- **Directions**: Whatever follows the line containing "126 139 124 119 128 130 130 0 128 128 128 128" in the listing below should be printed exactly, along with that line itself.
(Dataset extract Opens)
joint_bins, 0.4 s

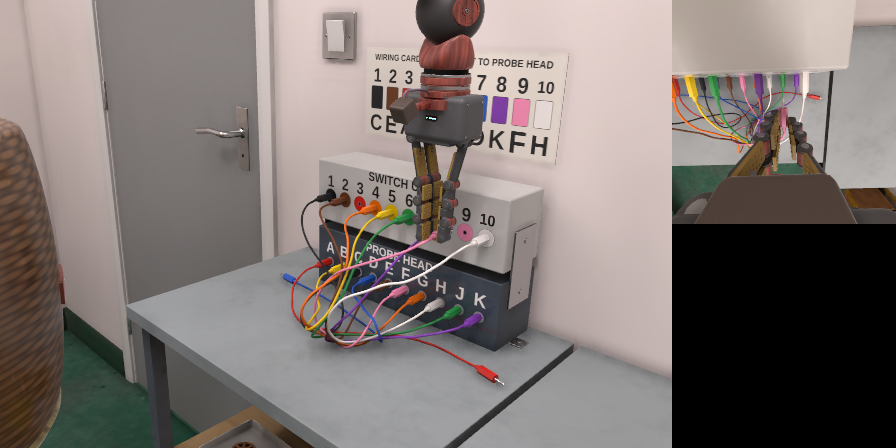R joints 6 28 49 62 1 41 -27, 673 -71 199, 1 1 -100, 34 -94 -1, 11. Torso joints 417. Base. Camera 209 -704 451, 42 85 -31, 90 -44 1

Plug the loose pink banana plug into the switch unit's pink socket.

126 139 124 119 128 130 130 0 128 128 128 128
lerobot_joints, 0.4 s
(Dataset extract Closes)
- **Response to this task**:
126 139 124 119 128 130 130 0 128 128 128 128
lerobot_joints, 0.4 s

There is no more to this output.